Home News Small Tax Base and High Incidence of Noncompliance Contribute to Enormous Tax Evasion

Small Tax Base and High Incidence of Noncompliance Contribute to Enormous Tax Evasion

Small Tax Base and High Incidence of Noncompliance Contribute to Enormous Tax Evasion

According to the Federal Board of Revenue (FBR) sources, one of the main factors behind tax evasion is the large informal sector which accounts for a significant portion of economic activity but is largely unregulated and untaxed.

Many small businesses and self-employed individuals do not report their income or pay taxes, either because they are unaware of their tax obligations or because they believe that the risk of detection is low, they added.

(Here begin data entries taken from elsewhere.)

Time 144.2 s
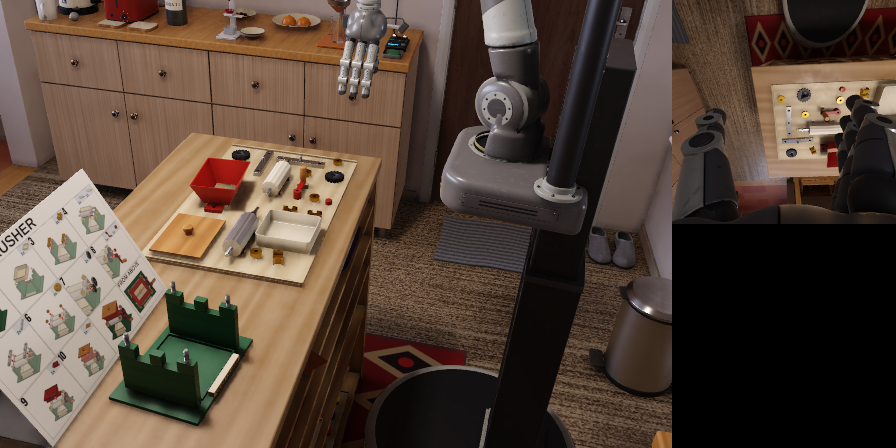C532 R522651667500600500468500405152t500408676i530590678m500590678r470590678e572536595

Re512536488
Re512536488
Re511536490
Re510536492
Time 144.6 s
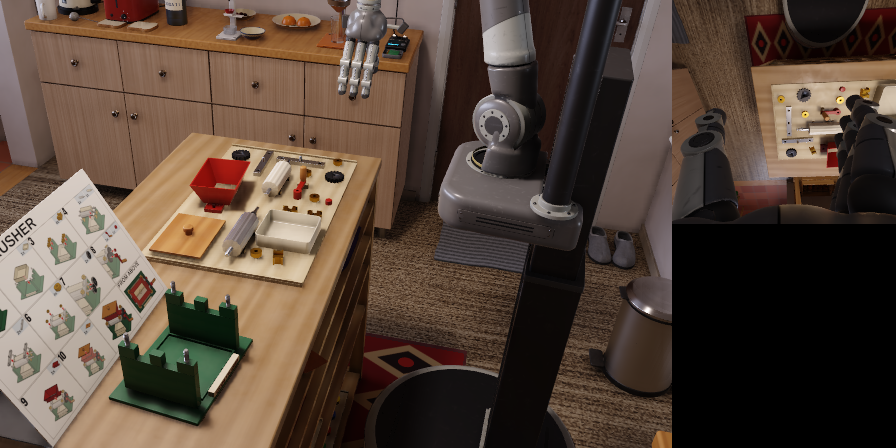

In addition to the informal sector, said the sources, there are significant issues with tax administration and enforcement.

The tax authority, i.e. the FBR lacks capacity on the one hand and is full of corruption on the other, which has undermined its ability to collect taxes effectively. Moreover, there is a widespread perception among taxpayers that the tax system is unfair and that the government does not use tax revenues effectively.

Tax evasion refers to the illegal or unethical act of not reporting income or assets to tax authorities or deliberately misrepresenting the amount of taxes owed to reduce one’s tax liability.

This can take many forms, such as underreporting income, claiming false deductions, hiding assets in offshore accounts, or failing to file tax returns. Tax evasion is considered a severe crime in most countries and those who engage in it can face fines, penalties, and even imprisonment.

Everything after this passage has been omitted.